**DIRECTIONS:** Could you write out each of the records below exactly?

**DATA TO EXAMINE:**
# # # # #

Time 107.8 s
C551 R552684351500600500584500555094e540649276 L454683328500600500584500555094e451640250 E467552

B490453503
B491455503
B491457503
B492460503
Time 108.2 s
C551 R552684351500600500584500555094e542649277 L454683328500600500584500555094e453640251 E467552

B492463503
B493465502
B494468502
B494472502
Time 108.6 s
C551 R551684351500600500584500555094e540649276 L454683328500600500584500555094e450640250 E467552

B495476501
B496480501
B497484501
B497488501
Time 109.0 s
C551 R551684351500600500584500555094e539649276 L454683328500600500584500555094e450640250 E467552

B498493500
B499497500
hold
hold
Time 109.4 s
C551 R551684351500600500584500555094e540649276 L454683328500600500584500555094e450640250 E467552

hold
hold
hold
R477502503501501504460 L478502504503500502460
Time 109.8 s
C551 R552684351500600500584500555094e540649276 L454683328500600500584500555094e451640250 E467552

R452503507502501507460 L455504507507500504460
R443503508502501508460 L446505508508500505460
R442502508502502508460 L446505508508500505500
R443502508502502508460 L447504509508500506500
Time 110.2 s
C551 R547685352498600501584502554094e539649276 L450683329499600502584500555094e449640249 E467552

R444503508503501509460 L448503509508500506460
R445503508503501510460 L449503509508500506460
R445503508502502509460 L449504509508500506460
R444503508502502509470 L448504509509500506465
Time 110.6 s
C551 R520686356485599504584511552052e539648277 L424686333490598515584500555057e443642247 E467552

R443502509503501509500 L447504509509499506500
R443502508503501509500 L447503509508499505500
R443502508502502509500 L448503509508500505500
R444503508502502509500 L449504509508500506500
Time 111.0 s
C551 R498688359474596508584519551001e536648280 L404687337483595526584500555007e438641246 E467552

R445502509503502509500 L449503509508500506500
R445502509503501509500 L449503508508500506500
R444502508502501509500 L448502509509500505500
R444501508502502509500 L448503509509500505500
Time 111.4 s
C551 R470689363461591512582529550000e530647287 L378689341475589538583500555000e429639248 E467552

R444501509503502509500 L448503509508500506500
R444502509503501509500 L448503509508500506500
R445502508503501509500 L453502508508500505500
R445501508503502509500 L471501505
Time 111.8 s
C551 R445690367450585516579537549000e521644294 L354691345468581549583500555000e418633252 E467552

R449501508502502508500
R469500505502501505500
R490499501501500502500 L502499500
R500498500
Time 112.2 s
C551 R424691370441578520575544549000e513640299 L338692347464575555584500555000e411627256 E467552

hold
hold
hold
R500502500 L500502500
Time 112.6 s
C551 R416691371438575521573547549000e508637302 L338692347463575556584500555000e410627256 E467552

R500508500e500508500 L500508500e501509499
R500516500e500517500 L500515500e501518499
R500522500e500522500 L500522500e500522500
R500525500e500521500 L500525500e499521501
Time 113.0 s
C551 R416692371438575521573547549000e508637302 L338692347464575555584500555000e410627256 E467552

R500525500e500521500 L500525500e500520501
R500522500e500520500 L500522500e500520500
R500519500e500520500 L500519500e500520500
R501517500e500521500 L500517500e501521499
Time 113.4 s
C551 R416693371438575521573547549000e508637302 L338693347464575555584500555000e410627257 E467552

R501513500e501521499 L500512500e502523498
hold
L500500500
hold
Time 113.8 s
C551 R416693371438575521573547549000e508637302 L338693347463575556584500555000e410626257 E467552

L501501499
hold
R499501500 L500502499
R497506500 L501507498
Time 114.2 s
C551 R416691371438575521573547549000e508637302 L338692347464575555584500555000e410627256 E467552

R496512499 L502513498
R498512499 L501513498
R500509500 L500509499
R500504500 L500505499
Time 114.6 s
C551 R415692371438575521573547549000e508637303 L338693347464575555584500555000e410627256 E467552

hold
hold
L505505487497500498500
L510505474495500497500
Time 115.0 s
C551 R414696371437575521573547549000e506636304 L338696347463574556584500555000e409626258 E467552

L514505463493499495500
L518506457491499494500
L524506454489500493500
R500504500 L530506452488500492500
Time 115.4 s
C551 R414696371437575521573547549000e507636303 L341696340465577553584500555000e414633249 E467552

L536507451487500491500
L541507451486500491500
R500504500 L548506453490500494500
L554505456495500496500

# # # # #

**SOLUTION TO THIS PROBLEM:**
Time 107.8 s
C551 R552684351500600500584500555094e540649276 L454683328500600500584500555094e451640250 E467552

B490453503
B491455503
B491457503
B492460503
Time 108.2 s
C551 R552684351500600500584500555094e542649277 L454683328500600500584500555094e453640251 E467552

B492463503
B493465502
B494468502
B494472502
Time 108.6 s
C551 R551684351500600500584500555094e540649276 L454683328500600500584500555094e450640250 E467552

B495476501
B496480501
B497484501
B497488501
Time 109.0 s
C551 R551684351500600500584500555094e539649276 L454683328500600500584500555094e450640250 E467552

B498493500
B499497500
hold
hold
Time 109.4 s
C551 R551684351500600500584500555094e540649276 L454683328500600500584500555094e450640250 E467552

hold
hold
hold
R477502503501501504460 L478502504503500502460
Time 109.8 s
C551 R552684351500600500584500555094e540649276 L454683328500600500584500555094e451640250 E467552

R452503507502501507460 L455504507507500504460
R443503508502501508460 L446505508508500505460
R442502508502502508460 L446505508508500505500
R443502508502502508460 L447504509508500506500
Time 110.2 s
C551 R547685352498600501584502554094e539649276 L450683329499600502584500555094e449640249 E467552

R444503508503501509460 L448503509508500506460
R445503508503501510460 L449503509508500506460
R445503508502502509460 L449504509508500506460
R444503508502502509470 L448504509509500506465
Time 110.6 s
C551 R520686356485599504584511552052e539648277 L424686333490598515584500555057e443642247 E467552

R443502509503501509500 L447504509509499506500
R443502508503501509500 L447503509508499505500
R443502508502502509500 L448503509508500505500
R444503508502502509500 L449504509508500506500
Time 111.0 s
C551 R498688359474596508584519551001e536648280 L404687337483595526584500555007e438641246 E467552

R445502509503502509500 L449503509508500506500
R445502509503501509500 L449503508508500506500
R444502508502501509500 L448502509509500505500
R444501508502502509500 L448503509509500505500
Time 111.4 s
C551 R470689363461591512582529550000e530647287 L378689341475589538583500555000e429639248 E467552

R444501509503502509500 L448503509508500506500
R444502509503501509500 L448503509508500506500
R445502508503501509500 L453502508508500505500
R445501508503502509500 L471501505
Time 111.8 s
C551 R445690367450585516579537549000e521644294 L354691345468581549583500555000e418633252 E467552

R449501508502502508500
R469500505502501505500
R490499501501500502500 L502499500
R500498500
Time 112.2 s
C551 R424691370441578520575544549000e513640299 L338692347464575555584500555000e411627256 E467552

hold
hold
hold
R500502500 L500502500
Time 112.6 s
C551 R416691371438575521573547549000e508637302 L338692347463575556584500555000e410627256 E467552

R500508500e500508500 L500508500e501509499
R500516500e500517500 L500515500e501518499
R500522500e500522500 L500522500e500522500
R500525500e500521500 L500525500e499521501
Time 113.0 s
C551 R416692371438575521573547549000e508637302 L338692347464575555584500555000e410627256 E467552

R500525500e500521500 L500525500e500520501
R500522500e500520500 L500522500e500520500
R500519500e500520500 L500519500e500520500
R501517500e500521500 L500517500e501521499
Time 113.4 s
C551 R416693371438575521573547549000e508637302 L338693347464575555584500555000e410627257 E467552

R501513500e501521499 L500512500e502523498
hold
L500500500
hold
Time 113.8 s
C551 R416693371438575521573547549000e508637302 L338693347463575556584500555000e410626257 E467552

L501501499
hold
R499501500 L500502499
R497506500 L501507498
Time 114.2 s
C551 R416691371438575521573547549000e508637302 L338692347464575555584500555000e410627256 E467552

R496512499 L502513498
R498512499 L501513498
R500509500 L500509499
R500504500 L500505499
Time 114.6 s
C551 R415692371438575521573547549000e508637303 L338693347464575555584500555000e410627256 E467552

hold
hold
L505505487497500498500
L510505474495500497500
Time 115.0 s
C551 R414696371437575521573547549000e506636304 L338696347463574556584500555000e409626258 E467552

L514505463493499495500
L518506457491499494500
L524506454489500493500
R500504500 L530506452488500492500
Time 115.4 s
C551 R414696371437575521573547549000e507636303 L341696340465577553584500555000e414633249 E467552

L536507451487500491500
L541507451486500491500
R500504500 L548506453490500494500
L554505456495500496500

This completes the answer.